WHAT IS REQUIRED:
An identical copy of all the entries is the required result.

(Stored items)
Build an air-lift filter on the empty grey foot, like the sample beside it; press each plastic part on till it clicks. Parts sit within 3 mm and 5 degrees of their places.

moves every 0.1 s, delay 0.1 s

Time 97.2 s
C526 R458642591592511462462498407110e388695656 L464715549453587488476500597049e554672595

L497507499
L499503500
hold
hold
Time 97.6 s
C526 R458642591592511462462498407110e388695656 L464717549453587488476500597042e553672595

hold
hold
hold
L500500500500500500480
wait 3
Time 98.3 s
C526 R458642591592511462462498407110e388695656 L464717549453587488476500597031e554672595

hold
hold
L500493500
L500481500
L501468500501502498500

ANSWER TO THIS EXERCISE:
Build an air-lift filter on the empty grey foot, like the sample beside it; press each plastic part on till it clicks. Parts sit within 3 mm and 5 degrees of their places.

moves every 0.1 s, delay 0.1 s

Time 97.2 s
C526 R458642591592511462462498407110e388695656 L464715549453587488476500597049e554672595

L497507499
L499503500
hold
hold
Time 97.6 s
C526 R458642591592511462462498407110e388695656 L464717549453587488476500597042e553672595

hold
hold
hold
L500500500500500500480
wait 3
Time 98.3 s
C526 R458642591592511462462498407110e388695656 L464717549453587488476500597031e554672595

hold
hold
L500493500
L500481500
L501468500501502498500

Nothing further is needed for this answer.